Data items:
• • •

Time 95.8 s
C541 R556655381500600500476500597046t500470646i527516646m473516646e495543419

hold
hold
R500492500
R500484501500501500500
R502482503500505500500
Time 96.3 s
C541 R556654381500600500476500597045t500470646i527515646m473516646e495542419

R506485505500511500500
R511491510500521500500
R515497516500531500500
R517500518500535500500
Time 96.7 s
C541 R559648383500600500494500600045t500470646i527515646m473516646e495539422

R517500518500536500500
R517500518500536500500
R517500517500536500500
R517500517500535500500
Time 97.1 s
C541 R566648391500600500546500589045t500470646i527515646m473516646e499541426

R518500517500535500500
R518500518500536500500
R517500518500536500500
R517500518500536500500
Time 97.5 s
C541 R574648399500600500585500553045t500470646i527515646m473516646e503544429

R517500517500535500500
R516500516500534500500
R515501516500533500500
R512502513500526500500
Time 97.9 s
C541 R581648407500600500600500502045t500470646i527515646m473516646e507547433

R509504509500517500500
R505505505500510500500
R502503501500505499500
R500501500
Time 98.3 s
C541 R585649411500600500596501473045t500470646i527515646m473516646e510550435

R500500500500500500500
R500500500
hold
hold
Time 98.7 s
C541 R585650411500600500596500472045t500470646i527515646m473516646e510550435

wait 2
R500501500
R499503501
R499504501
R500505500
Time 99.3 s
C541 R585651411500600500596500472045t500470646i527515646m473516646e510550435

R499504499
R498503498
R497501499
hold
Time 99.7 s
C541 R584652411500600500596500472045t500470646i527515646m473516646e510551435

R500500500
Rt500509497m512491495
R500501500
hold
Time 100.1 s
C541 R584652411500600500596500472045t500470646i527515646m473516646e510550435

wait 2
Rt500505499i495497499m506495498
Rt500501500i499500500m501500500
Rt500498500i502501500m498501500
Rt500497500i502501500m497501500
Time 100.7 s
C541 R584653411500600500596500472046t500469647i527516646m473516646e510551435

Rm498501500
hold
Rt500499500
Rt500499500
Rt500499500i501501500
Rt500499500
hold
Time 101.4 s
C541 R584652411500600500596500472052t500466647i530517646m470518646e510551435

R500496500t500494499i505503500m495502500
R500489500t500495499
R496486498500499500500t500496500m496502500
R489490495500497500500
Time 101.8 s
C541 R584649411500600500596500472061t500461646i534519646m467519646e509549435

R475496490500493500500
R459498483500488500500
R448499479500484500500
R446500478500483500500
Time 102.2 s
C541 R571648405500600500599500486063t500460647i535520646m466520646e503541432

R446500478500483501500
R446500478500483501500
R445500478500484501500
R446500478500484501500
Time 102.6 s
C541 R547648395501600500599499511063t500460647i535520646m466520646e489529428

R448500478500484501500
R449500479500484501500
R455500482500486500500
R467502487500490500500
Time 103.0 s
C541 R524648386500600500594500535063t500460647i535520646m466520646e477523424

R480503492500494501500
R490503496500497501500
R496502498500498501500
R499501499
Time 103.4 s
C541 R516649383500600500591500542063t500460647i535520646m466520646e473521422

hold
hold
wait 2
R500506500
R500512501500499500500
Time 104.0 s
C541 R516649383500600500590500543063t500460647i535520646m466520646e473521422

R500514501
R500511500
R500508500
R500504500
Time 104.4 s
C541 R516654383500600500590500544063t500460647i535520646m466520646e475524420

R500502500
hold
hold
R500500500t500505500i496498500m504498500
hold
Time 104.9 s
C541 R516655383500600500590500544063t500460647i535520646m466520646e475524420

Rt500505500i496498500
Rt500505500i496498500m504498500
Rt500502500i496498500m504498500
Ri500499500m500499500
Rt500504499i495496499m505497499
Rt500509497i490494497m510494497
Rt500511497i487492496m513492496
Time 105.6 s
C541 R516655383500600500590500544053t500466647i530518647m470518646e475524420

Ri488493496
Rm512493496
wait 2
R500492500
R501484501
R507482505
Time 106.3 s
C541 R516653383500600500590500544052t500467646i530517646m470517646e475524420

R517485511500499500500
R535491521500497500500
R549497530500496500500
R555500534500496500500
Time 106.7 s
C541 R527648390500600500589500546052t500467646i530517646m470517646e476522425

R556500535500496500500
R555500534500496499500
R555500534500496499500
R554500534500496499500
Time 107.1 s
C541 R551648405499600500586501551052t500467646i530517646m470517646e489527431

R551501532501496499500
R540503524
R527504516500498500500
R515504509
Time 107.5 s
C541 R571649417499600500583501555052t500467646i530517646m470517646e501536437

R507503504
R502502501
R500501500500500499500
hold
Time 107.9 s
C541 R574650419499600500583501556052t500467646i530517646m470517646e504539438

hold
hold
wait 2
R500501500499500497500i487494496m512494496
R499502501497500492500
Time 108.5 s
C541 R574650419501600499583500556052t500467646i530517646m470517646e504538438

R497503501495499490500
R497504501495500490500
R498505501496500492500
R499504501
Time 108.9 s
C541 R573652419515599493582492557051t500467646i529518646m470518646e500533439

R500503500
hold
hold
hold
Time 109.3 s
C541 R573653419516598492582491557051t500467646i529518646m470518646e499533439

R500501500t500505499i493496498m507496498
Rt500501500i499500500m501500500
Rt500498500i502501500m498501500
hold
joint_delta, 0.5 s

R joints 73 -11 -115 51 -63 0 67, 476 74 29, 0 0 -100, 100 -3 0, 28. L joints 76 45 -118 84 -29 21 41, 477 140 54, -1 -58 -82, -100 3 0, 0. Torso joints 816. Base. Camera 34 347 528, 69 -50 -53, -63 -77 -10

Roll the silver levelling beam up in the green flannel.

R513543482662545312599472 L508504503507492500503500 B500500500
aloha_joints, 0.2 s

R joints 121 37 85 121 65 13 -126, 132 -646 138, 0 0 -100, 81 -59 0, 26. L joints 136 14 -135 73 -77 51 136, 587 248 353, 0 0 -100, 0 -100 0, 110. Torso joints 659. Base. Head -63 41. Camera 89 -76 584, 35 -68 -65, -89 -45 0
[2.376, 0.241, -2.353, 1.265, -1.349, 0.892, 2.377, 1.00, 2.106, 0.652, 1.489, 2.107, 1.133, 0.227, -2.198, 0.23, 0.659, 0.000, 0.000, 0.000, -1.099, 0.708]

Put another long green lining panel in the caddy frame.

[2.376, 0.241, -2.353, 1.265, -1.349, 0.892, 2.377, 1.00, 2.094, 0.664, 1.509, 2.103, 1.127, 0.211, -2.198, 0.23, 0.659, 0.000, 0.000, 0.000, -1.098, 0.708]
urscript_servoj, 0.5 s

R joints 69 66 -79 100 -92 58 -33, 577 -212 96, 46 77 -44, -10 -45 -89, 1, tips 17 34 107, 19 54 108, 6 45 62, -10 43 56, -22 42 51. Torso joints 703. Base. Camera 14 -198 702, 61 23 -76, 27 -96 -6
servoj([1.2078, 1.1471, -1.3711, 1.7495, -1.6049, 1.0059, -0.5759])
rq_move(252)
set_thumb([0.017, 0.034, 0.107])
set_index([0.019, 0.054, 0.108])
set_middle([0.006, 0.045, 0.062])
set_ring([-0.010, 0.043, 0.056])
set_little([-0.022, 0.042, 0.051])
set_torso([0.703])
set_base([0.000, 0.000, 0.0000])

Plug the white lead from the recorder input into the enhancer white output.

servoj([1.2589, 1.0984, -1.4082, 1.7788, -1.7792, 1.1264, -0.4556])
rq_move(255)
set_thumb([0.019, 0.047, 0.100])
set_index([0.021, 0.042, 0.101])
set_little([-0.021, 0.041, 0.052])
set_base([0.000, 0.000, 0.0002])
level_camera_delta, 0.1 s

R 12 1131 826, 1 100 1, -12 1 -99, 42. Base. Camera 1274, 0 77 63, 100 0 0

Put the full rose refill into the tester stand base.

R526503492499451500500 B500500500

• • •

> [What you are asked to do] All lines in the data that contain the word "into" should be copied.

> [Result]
Plug the white lead from the recorder input into the enhancer white output.
Put the full rose refill into the tester stand base.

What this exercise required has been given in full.